A Lesson in Love
So what’s fun about the completionist nature of this Ingmar Bergman box set is that you get to see how even a master filmmaker turned out some real duds. This is arguably the weakest Bergman film I’ve seen so far.
It’s basically a comedy (though there’s a bit of voiceover at the start explaining how it straddles the line between comedy and tragedy—fair enough), but it’s not like funny funny. It’s really a chronicle of a couple’s marriage falling apart, with flashbacks to how it began, a mix of happy and sad moments along the way, and the looming question: will they get back together (or I guess, stay together—they’re not divorced yet)?

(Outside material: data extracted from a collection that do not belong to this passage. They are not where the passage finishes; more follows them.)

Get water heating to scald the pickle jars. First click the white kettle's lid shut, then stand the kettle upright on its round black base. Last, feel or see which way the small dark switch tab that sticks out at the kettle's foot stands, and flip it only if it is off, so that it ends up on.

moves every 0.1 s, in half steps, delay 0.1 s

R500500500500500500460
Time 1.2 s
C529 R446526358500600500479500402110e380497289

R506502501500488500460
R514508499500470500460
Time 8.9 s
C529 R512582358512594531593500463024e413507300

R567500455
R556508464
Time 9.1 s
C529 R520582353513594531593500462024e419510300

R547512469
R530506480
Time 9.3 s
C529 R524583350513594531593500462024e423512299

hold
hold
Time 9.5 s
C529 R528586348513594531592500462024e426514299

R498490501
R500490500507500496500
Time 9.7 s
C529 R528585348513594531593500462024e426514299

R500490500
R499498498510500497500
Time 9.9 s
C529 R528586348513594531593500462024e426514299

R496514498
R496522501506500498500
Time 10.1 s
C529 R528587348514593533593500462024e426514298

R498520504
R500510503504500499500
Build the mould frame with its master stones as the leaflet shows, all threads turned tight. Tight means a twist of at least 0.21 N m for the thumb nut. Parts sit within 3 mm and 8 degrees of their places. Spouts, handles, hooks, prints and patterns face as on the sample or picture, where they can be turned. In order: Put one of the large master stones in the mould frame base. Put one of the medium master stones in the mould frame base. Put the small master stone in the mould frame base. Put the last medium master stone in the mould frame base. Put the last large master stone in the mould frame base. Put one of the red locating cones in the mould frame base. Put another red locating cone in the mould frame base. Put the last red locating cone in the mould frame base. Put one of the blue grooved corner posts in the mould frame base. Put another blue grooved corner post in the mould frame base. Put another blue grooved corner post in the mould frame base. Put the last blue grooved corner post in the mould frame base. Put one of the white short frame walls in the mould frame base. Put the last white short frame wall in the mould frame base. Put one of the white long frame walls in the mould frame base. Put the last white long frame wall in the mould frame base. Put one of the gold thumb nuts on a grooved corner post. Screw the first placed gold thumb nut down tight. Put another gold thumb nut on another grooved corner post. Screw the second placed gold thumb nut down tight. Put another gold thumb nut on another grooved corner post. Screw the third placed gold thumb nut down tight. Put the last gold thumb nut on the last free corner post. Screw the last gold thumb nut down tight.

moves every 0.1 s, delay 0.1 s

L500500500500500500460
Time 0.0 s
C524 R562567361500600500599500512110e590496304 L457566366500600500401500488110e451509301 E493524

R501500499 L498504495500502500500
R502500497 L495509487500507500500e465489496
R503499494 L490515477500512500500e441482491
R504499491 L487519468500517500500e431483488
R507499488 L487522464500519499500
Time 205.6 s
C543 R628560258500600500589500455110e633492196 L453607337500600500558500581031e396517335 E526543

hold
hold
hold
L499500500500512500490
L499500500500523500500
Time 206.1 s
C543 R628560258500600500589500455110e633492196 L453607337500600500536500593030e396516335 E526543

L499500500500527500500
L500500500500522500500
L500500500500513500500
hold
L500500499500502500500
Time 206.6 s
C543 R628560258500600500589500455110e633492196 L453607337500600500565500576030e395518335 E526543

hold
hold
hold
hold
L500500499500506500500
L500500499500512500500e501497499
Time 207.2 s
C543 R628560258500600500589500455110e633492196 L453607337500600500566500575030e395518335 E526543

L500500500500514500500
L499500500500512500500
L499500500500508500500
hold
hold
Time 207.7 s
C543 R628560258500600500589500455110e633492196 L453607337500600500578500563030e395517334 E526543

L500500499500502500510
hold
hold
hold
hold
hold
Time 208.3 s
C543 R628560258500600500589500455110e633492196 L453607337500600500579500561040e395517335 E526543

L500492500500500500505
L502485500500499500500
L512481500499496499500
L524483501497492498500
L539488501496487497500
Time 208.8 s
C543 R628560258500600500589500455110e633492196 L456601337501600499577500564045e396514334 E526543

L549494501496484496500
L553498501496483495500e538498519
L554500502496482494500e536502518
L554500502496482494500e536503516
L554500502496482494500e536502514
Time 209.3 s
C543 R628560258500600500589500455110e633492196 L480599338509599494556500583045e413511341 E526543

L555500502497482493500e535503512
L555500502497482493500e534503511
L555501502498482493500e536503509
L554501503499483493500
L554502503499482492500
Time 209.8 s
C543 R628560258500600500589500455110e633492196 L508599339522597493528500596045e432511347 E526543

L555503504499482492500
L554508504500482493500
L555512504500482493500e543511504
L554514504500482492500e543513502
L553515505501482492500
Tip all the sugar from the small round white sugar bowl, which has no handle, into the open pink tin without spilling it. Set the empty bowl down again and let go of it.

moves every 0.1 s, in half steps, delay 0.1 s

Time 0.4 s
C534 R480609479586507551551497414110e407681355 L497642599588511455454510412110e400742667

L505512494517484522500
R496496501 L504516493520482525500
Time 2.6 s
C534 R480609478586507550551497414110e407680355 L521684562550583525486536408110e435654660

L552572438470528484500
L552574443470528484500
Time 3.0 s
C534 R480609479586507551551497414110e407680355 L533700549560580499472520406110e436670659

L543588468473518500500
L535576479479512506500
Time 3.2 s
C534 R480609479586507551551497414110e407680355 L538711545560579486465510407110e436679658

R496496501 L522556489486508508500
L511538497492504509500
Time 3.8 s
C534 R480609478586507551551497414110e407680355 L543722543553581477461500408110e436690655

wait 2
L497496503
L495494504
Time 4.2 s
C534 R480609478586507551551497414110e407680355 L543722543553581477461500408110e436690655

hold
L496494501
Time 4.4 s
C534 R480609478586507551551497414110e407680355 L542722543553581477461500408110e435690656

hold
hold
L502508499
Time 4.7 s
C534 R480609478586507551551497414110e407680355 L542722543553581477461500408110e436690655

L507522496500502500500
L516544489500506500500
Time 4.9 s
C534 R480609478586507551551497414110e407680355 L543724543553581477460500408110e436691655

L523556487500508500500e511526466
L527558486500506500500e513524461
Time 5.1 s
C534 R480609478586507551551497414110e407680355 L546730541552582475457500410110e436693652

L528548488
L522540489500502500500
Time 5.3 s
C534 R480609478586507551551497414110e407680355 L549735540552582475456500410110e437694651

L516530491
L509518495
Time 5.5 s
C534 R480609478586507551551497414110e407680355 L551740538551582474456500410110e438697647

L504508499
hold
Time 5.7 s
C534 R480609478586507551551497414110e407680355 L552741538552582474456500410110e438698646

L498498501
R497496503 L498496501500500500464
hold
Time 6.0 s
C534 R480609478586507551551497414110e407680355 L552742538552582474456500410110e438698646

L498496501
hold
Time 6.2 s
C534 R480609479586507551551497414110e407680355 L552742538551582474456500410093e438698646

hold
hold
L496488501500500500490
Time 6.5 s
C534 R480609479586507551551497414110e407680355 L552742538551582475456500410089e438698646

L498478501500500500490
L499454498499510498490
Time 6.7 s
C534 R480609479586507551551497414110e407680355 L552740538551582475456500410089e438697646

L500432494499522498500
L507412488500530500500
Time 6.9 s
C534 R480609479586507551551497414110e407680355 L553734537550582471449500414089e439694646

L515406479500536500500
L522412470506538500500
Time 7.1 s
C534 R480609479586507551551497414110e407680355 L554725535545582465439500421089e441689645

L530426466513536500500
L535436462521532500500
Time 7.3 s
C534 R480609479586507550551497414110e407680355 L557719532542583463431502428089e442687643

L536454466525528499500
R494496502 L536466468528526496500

And, well, the intro already told us it has a happy ending, so the answer isn’t much of a mystery.
One thing that’s very clear from this movie is that Bergman just fundamentally doesn’t believe in marriage as a workable institution, even as he believes it’s deeply important. (If you didn’t know he’d been married four times and had a zillion affairs, you could probably guess just from watching his movies.)
There are some interesting elements here (the family bits in particular), and it’s definitely not bad, but a lot of it feels too broad, and much of it doesn’t ring true. It plays like an Ingmar Bergman movie filtered through a mainstream rom-com lens, and that really doesn’t work.
(Also, I just don’t think women have ever been quite as lustfully attracted to their gynecologists as this movie would have you believe.)